The new film version of Anton Chekhov’s The Seagull, directed by Broadway big shot Michael Mayer, signals the disaster that has befallen modern film culture. Mayer (and screenwriter Stephen Karam) give us Chekhov without dignity. The dignity with which Alan Rudolph presents his characters, avoiding mere pathos, would seem ideal. Chekhov introduced the same casual, free-flowing depiction of personal tragedy and regret that distinguishes Rudolph’s film style. But Mayer coarsens The Seagull (which includes Chekhov’s sly reflections on the foolish vanity of performers and intellectuals) into near camp, rather than something recognizably sorrowful.

Mayer coarsens The Seagull into near camp, rather than something recognizably sorrowful.

The schematic interplay between a famous actress (Annette Bening); her unstable son (Billy Howle), who aspires to genius; her faithless lover (Cory Stoll), who weakens under the pressure of being acclaimed a genius author; and the hopeful country girl (Saoirse Ronan) who ruins herself in pursuit of the celebrated writer should ideally represent millennial follies. It is no less complicated than Ray Meets Helen, yet this film is far less elegant — and Chekhov requires elegance.

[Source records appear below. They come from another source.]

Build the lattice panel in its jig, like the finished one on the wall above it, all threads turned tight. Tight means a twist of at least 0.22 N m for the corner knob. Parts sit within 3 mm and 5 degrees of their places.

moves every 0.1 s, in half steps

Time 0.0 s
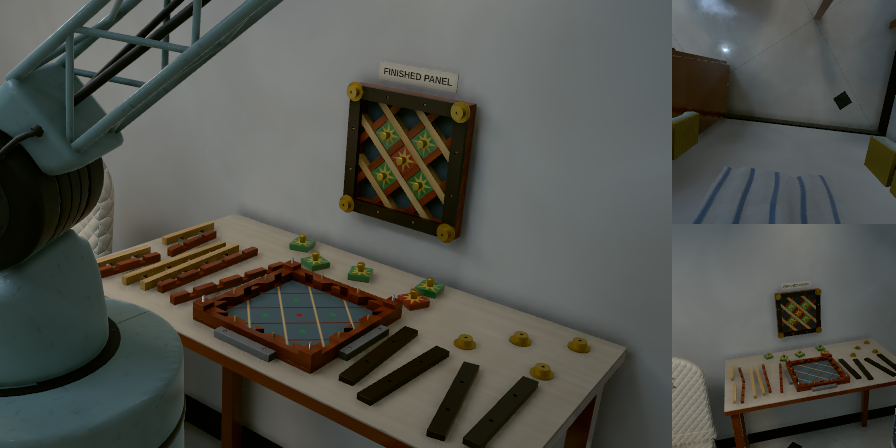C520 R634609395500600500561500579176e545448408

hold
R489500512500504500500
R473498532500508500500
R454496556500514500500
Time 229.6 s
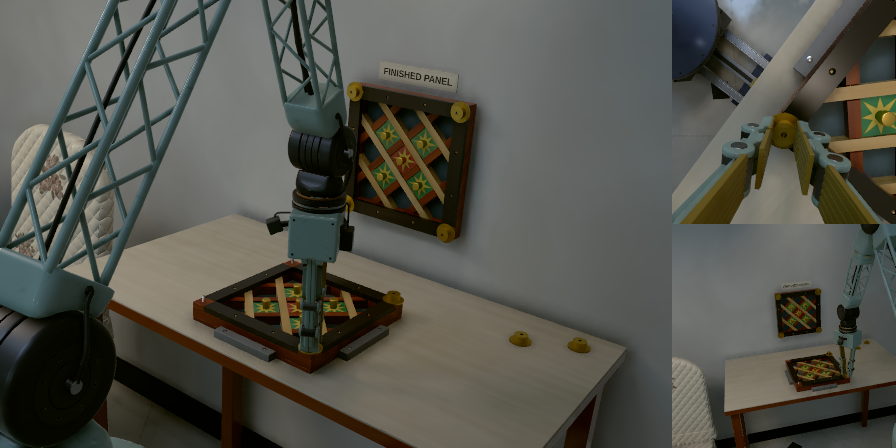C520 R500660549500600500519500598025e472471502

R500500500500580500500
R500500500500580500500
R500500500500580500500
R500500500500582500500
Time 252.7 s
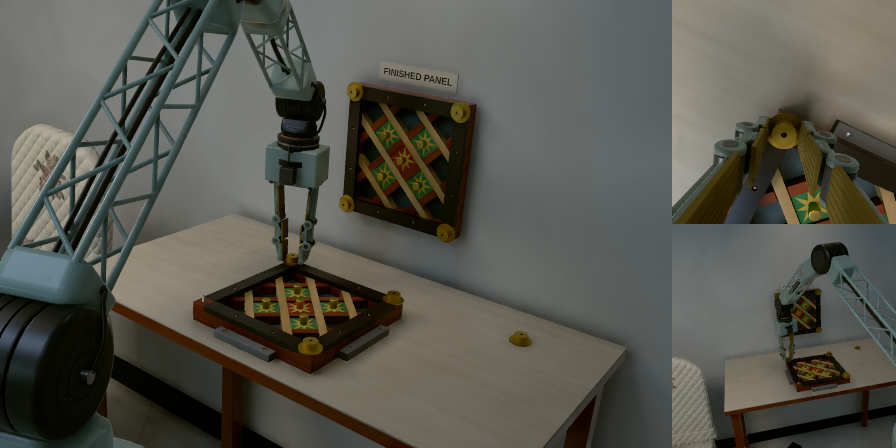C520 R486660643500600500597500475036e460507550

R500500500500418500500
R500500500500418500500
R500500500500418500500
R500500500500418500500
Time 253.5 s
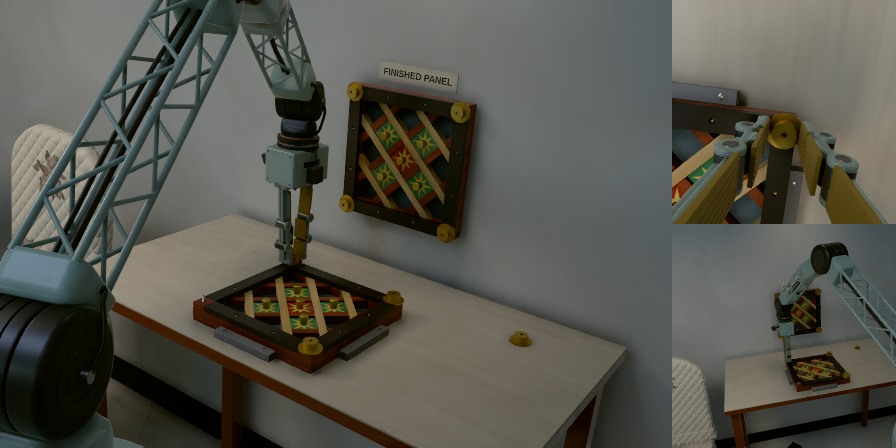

Instead, this film is a crass, obvious mockery of the sensitivity and insight most dramatists and filmmakers have abandoned. It corresponds with the indie-movie crudeness that overwhelms millennial culture, from the lousy August, Osage County and Joss Wheedon’s calamitous Shakespeare adaptation Much Ado About Nothing to Paul Thomas Anderson’s morally ugly Phantom Thread. Mayer shows his ineptitude when a character describes a celestial metaphor and Mayer actually cuts to a shot of a cloud.

Bening makes great actress airs, Howle’s Konstantin is adequate, and the overexposed Ronan is up against the indelible memory of Vanessa Redgrave as Nina in Sidney Lumet’s 1968 film version. TV sad sack Elisabeth Moss sneers the line “If you start to feel love in your heart you’ve got to rip it out.” That she is prominently featured proves Mayer’s taste for hip nihilism is unsuited to Chekhov’s understanding of how humans deceive themselves. It’s Rudolph who perfectly matches Chekhov when Ray tells his employer, “There really ought to be a God.”